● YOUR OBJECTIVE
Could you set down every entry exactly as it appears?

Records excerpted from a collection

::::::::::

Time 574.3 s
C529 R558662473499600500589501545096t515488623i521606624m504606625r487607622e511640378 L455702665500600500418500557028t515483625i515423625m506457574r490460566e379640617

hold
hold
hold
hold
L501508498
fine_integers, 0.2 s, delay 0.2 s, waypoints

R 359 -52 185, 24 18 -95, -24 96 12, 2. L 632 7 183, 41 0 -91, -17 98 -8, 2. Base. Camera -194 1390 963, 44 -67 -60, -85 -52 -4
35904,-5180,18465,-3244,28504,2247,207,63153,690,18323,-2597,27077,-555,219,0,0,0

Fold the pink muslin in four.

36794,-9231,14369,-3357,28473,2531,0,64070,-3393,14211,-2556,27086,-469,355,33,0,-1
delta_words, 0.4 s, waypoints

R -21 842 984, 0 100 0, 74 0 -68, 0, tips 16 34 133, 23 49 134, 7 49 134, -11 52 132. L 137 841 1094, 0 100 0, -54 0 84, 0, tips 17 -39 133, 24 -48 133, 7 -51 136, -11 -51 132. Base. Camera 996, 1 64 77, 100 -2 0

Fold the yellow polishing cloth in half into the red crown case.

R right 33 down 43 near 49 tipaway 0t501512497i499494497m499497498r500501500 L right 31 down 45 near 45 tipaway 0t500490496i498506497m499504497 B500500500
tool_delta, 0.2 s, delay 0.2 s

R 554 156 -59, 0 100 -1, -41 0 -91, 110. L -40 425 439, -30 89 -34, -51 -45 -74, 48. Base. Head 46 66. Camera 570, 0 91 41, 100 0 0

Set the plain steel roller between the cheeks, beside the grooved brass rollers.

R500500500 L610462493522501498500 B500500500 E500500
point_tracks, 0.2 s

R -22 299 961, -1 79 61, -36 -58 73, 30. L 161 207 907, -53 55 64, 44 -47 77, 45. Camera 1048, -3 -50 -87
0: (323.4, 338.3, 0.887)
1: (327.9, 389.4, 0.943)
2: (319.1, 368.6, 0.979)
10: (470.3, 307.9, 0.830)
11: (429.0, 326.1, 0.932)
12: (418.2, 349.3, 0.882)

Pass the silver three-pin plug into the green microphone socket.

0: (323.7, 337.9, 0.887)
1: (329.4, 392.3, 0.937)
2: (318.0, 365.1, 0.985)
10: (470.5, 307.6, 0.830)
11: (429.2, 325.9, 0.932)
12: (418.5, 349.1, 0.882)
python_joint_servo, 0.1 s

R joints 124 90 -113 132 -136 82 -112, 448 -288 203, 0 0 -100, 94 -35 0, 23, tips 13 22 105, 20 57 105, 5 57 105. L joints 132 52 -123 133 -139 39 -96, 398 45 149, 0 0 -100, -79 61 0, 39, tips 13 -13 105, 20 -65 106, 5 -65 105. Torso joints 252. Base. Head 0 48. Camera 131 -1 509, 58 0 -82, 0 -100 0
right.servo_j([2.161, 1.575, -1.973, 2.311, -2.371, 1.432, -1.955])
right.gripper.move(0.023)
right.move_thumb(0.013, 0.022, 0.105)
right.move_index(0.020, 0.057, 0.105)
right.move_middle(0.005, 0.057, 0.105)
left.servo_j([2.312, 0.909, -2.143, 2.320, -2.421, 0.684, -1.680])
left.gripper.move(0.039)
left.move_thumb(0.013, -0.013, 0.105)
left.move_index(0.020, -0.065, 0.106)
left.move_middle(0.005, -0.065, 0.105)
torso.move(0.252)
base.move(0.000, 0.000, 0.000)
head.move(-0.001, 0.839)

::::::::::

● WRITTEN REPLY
Time 574.3 s
C529 R558662473499600500589501545096t515488623i521606624m504606625r487607622e511640378 L455702665500600500418500557028t515483625i515423625m506457574r490460566e379640617

hold
hold
hold
hold
L501508498
fine_integers, 0.2 s, delay 0.2 s, waypoints

R 359 -52 185, 24 18 -95, -24 96 12, 2. L 632 7 183, 41 0 -91, -17 98 -8, 2. Base. Camera -194 1390 963, 44 -67 -60, -85 -52 -4
35904,-5180,18465,-3244,28504,2247,207,63153,690,18323,-2597,27077,-555,219,0,0,0

Fold the pink muslin in four.

36794,-9231,14369,-3357,28473,2531,0,64070,-3393,14211,-2556,27086,-469,355,33,0,-1
delta_words, 0.4 s, waypoints

R -21 842 984, 0 100 0, 74 0 -68, 0, tips 16 34 133, 23 49 134, 7 49 134, -11 52 132. L 137 841 1094, 0 100 0, -54 0 84, 0, tips 17 -39 133, 24 -48 133, 7 -51 136, -11 -51 132. Base. Camera 996, 1 64 77, 100 -2 0

Fold the yellow polishing cloth in half into the red crown case.

R right 33 down 43 near 49 tipaway 0t501512497i499494497m499497498r500501500 L right 31 down 45 near 45 tipaway 0t500490496i498506497m499504497 B500500500
tool_delta, 0.2 s, delay 0.2 s

R 554 156 -59, 0 100 -1, -41 0 -91, 110. L -40 425 439, -30 89 -34, -51 -45 -74, 48. Base. Head 46 66. Camera 570, 0 91 41, 100 0 0

Set the plain steel roller between the cheeks, beside the grooved brass rollers.

R500500500 L610462493522501498500 B500500500 E500500
point_tracks, 0.2 s

R -22 299 961, -1 79 61, -36 -58 73, 30. L 161 207 907, -53 55 64, 44 -47 77, 45. Camera 1048, -3 -50 -87
0: (323.4, 338.3, 0.887)
1: (327.9, 389.4, 0.943)
2: (319.1, 368.6, 0.979)
10: (470.3, 307.9, 0.830)
11: (429.0, 326.1, 0.932)
12: (418.2, 349.3, 0.882)

Pass the silver three-pin plug into the green microphone socket.

0: (323.7, 337.9, 0.887)
1: (329.4, 392.3, 0.937)
2: (318.0, 365.1, 0.985)
10: (470.5, 307.6, 0.830)
11: (429.2, 325.9, 0.932)
12: (418.5, 349.1, 0.882)
python_joint_servo, 0.1 s

R joints 124 90 -113 132 -136 82 -112, 448 -288 203, 0 0 -100, 94 -35 0, 23, tips 13 22 105, 20 57 105, 5 57 105. L joints 132 52 -123 133 -139 39 -96, 398 45 149, 0 0 -100, -79 61 0, 39, tips 13 -13 105, 20 -65 106, 5 -65 105. Torso joints 252. Base. Head 0 48. Camera 131 -1 509, 58 0 -82, 0 -100 0
right.servo_j([2.161, 1.575, -1.973, 2.311, -2.371, 1.432, -1.955])
right.gripper.move(0.023)
right.move_thumb(0.013, 0.022, 0.105)
right.move_index(0.020, 0.057, 0.105)
right.move_middle(0.005, 0.057, 0.105)
left.servo_j([2.312, 0.909, -2.143, 2.320, -2.421, 0.684, -1.680])
left.gripper.move(0.039)
left.move_thumb(0.013, -0.013, 0.105)
left.move_index(0.020, -0.065, 0.106)
left.move_middle(0.005, -0.065, 0.105)
torso.move(0.252)
base.move(0.000, 0.000, 0.000)
head.move(-0.001, 0.839)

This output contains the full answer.